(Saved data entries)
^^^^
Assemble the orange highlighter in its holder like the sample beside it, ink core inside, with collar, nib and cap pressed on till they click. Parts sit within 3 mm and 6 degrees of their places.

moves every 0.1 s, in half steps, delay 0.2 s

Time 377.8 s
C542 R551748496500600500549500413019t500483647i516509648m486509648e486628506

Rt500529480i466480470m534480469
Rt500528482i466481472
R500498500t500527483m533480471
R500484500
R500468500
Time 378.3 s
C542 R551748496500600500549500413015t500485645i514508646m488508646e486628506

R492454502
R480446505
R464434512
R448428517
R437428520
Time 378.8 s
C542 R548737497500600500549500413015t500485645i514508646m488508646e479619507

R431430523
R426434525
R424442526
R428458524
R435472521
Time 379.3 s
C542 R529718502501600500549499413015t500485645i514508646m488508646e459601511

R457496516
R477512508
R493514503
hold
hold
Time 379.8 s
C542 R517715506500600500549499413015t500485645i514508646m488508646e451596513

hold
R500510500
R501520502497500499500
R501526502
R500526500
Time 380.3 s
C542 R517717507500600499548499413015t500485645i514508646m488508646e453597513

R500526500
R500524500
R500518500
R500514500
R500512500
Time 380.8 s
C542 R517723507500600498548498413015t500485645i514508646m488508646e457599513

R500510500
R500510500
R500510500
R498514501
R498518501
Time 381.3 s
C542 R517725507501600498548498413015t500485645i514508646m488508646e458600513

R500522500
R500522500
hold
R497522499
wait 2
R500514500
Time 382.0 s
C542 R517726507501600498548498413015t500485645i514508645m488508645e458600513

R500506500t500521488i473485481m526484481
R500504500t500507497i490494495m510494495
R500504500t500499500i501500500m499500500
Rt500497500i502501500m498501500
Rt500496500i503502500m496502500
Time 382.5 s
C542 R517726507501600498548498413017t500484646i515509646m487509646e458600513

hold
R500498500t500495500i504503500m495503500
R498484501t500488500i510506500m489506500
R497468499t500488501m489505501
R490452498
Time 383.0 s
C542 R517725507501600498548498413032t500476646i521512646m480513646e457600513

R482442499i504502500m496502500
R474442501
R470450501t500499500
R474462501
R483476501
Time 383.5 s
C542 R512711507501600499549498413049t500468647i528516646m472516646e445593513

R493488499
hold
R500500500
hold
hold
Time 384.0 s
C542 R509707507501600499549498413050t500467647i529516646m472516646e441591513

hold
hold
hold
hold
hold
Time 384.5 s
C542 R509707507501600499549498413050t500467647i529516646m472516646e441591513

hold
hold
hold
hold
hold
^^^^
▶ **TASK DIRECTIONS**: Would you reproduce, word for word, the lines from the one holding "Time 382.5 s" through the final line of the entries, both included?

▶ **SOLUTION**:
Time 382.5 s
C542 R517726507501600498548498413017t500484646i515509646m487509646e458600513

hold
R500498500t500495500i504503500m495503500
R498484501t500488500i510506500m489506500
R497468499t500488501m489505501
R490452498
Time 383.0 s
C542 R517725507501600498548498413032t500476646i521512646m480513646e457600513

R482442499i504502500m496502500
R474442501
R470450501t500499500
R474462501
R483476501
Time 383.5 s
C542 R512711507501600499549498413049t500468647i528516646m472516646e445593513

R493488499
hold
R500500500
hold
hold
Time 384.0 s
C542 R509707507501600499549498413050t500467647i529516646m472516646e441591513

hold
hold
hold
hold
hold
Time 384.5 s
C542 R509707507501600499549498413050t500467647i529516646m472516646e441591513

hold
hold
hold
hold
hold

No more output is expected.